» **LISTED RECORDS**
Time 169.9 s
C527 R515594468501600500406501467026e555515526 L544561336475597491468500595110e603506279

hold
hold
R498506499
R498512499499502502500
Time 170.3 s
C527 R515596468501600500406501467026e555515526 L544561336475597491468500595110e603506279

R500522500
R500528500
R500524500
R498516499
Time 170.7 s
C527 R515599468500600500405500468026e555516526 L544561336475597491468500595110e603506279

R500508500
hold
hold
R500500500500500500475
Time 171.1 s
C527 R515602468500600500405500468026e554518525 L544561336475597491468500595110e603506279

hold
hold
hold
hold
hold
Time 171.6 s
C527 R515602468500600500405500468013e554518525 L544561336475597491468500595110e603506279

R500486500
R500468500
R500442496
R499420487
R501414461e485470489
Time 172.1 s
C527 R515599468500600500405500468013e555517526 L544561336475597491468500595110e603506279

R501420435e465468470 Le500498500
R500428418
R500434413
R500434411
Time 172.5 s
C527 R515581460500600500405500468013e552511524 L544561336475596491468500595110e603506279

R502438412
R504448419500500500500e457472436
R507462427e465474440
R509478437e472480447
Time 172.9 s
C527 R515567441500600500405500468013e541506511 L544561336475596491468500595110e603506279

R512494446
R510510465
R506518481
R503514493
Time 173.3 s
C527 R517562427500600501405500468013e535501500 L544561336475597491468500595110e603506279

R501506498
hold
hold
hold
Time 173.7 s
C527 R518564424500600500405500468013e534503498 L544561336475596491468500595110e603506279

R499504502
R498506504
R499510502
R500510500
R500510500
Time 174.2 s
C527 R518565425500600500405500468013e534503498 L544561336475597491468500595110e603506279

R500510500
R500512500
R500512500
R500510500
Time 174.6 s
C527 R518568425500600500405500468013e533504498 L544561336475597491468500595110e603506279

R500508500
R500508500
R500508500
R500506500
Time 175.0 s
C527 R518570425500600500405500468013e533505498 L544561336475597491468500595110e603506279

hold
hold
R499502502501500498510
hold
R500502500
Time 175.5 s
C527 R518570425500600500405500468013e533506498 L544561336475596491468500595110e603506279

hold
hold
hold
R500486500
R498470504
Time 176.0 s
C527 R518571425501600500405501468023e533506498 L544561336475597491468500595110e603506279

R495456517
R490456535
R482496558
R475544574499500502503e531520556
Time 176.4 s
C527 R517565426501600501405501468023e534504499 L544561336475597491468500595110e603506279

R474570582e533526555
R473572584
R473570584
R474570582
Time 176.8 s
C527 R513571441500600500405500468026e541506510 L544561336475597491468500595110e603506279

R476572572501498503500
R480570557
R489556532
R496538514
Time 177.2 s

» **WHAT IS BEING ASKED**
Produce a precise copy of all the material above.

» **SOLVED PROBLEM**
Time 169.9 s
C527 R515594468501600500406501467026e555515526 L544561336475597491468500595110e603506279

hold
hold
R498506499
R498512499499502502500
Time 170.3 s
C527 R515596468501600500406501467026e555515526 L544561336475597491468500595110e603506279

R500522500
R500528500
R500524500
R498516499
Time 170.7 s
C527 R515599468500600500405500468026e555516526 L544561336475597491468500595110e603506279

R500508500
hold
hold
R500500500500500500475
Time 171.1 s
C527 R515602468500600500405500468026e554518525 L544561336475597491468500595110e603506279

hold
hold
hold
hold
hold
Time 171.6 s
C527 R515602468500600500405500468013e554518525 L544561336475597491468500595110e603506279

R500486500
R500468500
R500442496
R499420487
R501414461e485470489
Time 172.1 s
C527 R515599468500600500405500468013e555517526 L544561336475597491468500595110e603506279

R501420435e465468470 Le500498500
R500428418
R500434413
R500434411
Time 172.5 s
C527 R515581460500600500405500468013e552511524 L544561336475596491468500595110e603506279

R502438412
R504448419500500500500e457472436
R507462427e465474440
R509478437e472480447
Time 172.9 s
C527 R515567441500600500405500468013e541506511 L544561336475596491468500595110e603506279

R512494446
R510510465
R506518481
R503514493
Time 173.3 s
C527 R517562427500600501405500468013e535501500 L544561336475597491468500595110e603506279

R501506498
hold
hold
hold
Time 173.7 s
C527 R518564424500600500405500468013e534503498 L544561336475596491468500595110e603506279

R499504502
R498506504
R499510502
R500510500
R500510500
Time 174.2 s
C527 R518565425500600500405500468013e534503498 L544561336475597491468500595110e603506279

R500510500
R500512500
R500512500
R500510500
Time 174.6 s
C527 R518568425500600500405500468013e533504498 L544561336475597491468500595110e603506279

R500508500
R500508500
R500508500
R500506500
Time 175.0 s
C527 R518570425500600500405500468013e533505498 L544561336475597491468500595110e603506279

hold
hold
R499502502501500498510
hold
R500502500
Time 175.5 s
C527 R518570425500600500405500468013e533506498 L544561336475596491468500595110e603506279

hold
hold
hold
R500486500
R498470504
Time 176.0 s
C527 R518571425501600500405501468023e533506498 L544561336475597491468500595110e603506279

R495456517
R490456535
R482496558
R475544574499500502503e531520556
Time 176.4 s
C527 R517565426501600501405501468023e534504499 L544561336475597491468500595110e603506279

R474570582e533526555
R473572584
R473570584
R474570582
Time 176.8 s
C527 R513571441500600500405500468026e541506510 L544561336475597491468500595110e603506279

R476572572501498503500
R480570557
R489556532
R496538514
Time 177.2 s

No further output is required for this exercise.